Coffee flour may be gluten-free answer to reduce environmental impact of green coffee production

A new concept from a US company provides additional benefits that go beyond the drive to improve gluten-free products.

Coffee cherries, when ground down to flour, are exceptionally high in fiber, thus providing the gluten content needed to give baked goods the lift. And what’s more, producing the ingredients is helping to clean up the environment.

Appeasing our thirst creates complications

Formulated by Dan Belliveau in 2012, coffee flour is produced from the byproduct of the more than 17 billion pounds of coffee beans that are harvested, fermented and dried to quench the world’s predilection for the strong brew.

Once the green coffee bean is separated from the cherry, the remaining pulp is dumped into a field where it quickly decays. However, the world’s growing demand for coffee is causing a backlog as farmers, pickers and millers focus more on harvesting than the growing piles of rotten backup.

Patent pending multistep milling process

A former executive of Starbucks and one-time owner of a coffee and wine supply chain firm, Belliveau noted the rising problem and developed a solution. His patent-pending process collects the cherries and converts them into a nutrient-dense, gluten-free flour.

CF Global Holdings, which was founded to commercialize the product, contracted Ecom Ago Industrial Inc and Mercon Coffee Group to employ staff to collect and process the cherries from farmers and millers in Nicaragua, Guatemala, Vietnam, El Salvador, Papua New Guinea, Brazil, Costa Rica and Mexico.

The latest yield was approximately 2m pounds of dried coffee cherry pulp from the 2015/2016 crop, up 100% over the 2014/2015 yield.

A multistep milling process is then put into action to grind the cherries into a flour, and can even be taken further to produce an icing sugar consistency.

“We’ve been working with mills around the world since 2013, when we produced 150,000 pounds of dried pulp to mill into coffee flour to establish production supply that meets our quality standards, with different mills scaling up at different rates,” said Carole Widmayer, VP of marketing.

“We anticipate a continuation of significant volume increases year over year or the next several years.”

Flour replacement for gluten-free goods

Containing five times more fiber than wholewheat flour, three times the amount of protein than fresh kale and twice the amount of potassium than bananas, the company maintains the coffee flour has been successfully used as a replacement of standard flour in baked products.
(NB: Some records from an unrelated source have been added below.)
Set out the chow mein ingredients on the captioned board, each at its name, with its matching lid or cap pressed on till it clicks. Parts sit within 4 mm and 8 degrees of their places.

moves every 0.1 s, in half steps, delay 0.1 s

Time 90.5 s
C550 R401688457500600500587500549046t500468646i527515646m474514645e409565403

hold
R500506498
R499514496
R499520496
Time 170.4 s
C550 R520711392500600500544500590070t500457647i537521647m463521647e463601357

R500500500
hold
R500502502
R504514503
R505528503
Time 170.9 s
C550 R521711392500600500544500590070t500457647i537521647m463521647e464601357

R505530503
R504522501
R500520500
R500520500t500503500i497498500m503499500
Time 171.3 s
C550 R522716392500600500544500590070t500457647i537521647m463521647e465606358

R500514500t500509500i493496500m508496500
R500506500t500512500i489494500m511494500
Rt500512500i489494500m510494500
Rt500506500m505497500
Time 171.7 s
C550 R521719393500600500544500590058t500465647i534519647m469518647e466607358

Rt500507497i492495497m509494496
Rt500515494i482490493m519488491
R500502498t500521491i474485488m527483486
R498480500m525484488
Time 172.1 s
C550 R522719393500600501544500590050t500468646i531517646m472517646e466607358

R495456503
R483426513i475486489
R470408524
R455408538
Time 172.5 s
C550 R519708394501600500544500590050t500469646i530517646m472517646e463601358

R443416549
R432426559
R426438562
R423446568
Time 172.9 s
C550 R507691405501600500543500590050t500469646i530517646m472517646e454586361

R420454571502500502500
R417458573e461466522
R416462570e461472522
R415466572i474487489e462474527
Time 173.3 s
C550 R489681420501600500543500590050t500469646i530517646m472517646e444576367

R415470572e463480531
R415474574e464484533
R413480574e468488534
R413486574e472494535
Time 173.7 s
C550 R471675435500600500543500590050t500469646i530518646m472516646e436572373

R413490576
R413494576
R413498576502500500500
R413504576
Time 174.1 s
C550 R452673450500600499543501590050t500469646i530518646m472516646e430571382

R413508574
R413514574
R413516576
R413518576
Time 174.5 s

Surprisingly, it doesn’t taste like coffee, but has a slightly burnt sugar flavor due to its high sugar content, and is also low in caffeine.

According to Widmayer, the company targets its product at baked goods and snacks manufacturers, including chocolate and beverage producers.

“Coffee flour can be found in muffins, cookies and brownies at Sprout’s (a natural grocery chain in the US), brownies and cookies in cafes operated by Compass in the US and London (Google and HSBC), as well as in Seattle Chocolate chocolate bars and Earnest Eats energize cereals,” she said.

“We are working with over 100 multinational food and beverage companies and others in the R&D process as well, in anticipation of bringing new products to market soon.”